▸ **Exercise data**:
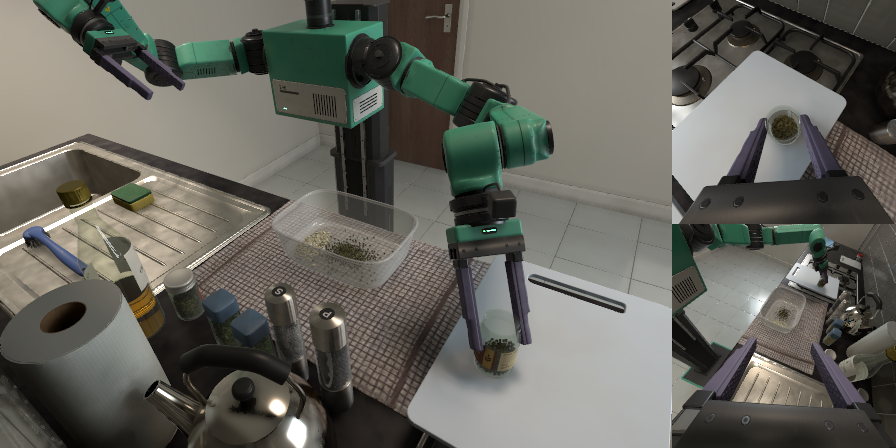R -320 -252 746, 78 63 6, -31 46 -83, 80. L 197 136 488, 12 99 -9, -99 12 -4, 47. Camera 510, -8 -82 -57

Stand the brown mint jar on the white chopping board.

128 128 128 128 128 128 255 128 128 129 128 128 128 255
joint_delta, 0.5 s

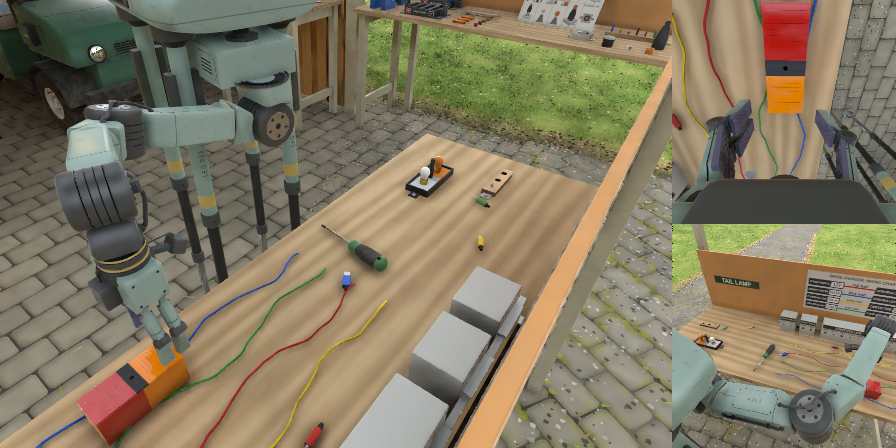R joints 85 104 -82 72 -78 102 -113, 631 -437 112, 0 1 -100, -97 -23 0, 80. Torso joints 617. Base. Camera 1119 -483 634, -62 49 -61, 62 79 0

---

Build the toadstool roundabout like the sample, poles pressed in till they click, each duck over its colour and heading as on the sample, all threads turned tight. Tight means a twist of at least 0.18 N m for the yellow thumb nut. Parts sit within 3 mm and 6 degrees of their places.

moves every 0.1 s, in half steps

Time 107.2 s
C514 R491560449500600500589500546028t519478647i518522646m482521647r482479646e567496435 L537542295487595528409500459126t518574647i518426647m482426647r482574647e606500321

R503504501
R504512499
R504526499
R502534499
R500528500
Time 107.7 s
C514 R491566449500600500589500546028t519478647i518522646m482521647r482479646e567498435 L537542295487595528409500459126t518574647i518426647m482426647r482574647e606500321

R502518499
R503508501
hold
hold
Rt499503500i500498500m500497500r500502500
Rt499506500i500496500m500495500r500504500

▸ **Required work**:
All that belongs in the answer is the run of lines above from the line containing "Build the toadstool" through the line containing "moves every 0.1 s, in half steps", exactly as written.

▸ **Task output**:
Build the toadstool roundabout like the sample, poles pressed in till they click, each duck over its colour and heading as on the sample, all threads turned tight. Tight means a twist of at least 0.18 N m for the yellow thumb nut. Parts sit within 3 mm and 6 degrees of their places.

moves every 0.1 s, in half steps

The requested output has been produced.